Saking marahnya, maka sang utusan mulai meradang dan berbicara dengan nada-nada kasar:
“Kau lawan kami? Kau pencuri! Perampas rakyat! Kau masuk kampung tanpa surat, tanpa minta izin dari kami kepala kampong.”
Salomon menjawab:
“Dalam Kitab Suci tidak dituliskan bahwa orang yang mewartakan Sabda Allah harus membawa surat atau harus minta izin. Apa lagi umat serani Tuakole minta saya datang.”
Utusan tetap keras pada pendiriannya, bahwa guru agama dan K. Isa harus membawa surat kepada pendeta.
Guru agama juga lihai. Ada dalih lain. Katanya:
“Kalau bapa menuntut saya harus membawa surat kepada pendeta, saya juga mau buat surat. Silahkan bapa membawanya kepada pastor.
Orang-orang Rote yang tadi-tadinya hanya diam, menonton, mulai juga campur mulut:
“Lihat, orang ini menentang kita. Tadi disuruh tanda tangan, bilangnya tidak tahu tulis. Sekarang mau buat surat, dan suruh bawa ke SoE. Lebih baik usir mereka kembali.”

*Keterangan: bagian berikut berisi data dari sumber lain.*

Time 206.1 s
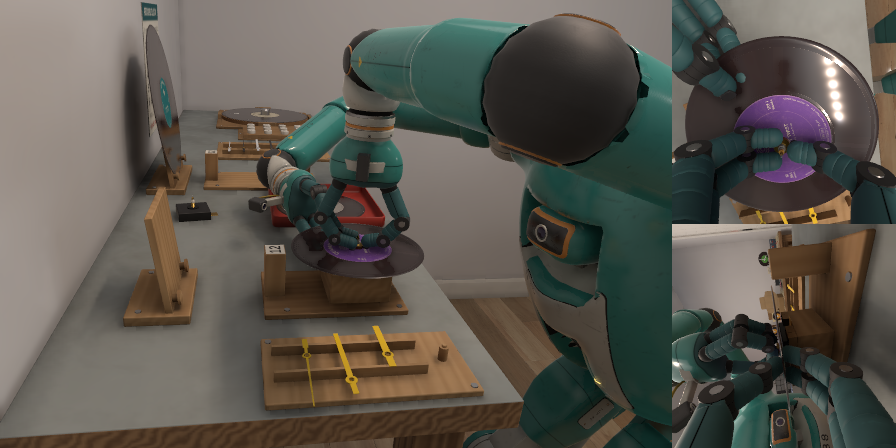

Pertemuan yang tidak ekumenis antar dua pemimpin agama itu terpaksa stop. Matahari sudah tinggi. Panasnya bukan main. Rasanya seperti jemur kopra. Dengan perut keroncong kedua pembela agama kembali ke rumah K. Isa. Siang itu hanya minum tuak manis.
Keesokan mereka ke SoE untuk menghadap polisi. Polisi menulis surat panggilan kepada utusan dan Temukung. Utusan datang. Polisi menutup laporan utusan tentang kejadiaan itu dengan satu penegasan bahwa beragama itu bebas, tidak ada batas. Orang boleh berpindah agama. Utusan diam. Sejenenak berkata “Ya, pak, ya, pak,” keluar dari mulutnya.
“Kamu dua sekarang pegang tangan sebagai tanda perdamaian. Tuhan Allah satu. Sekian!” nasihat akhir polisi.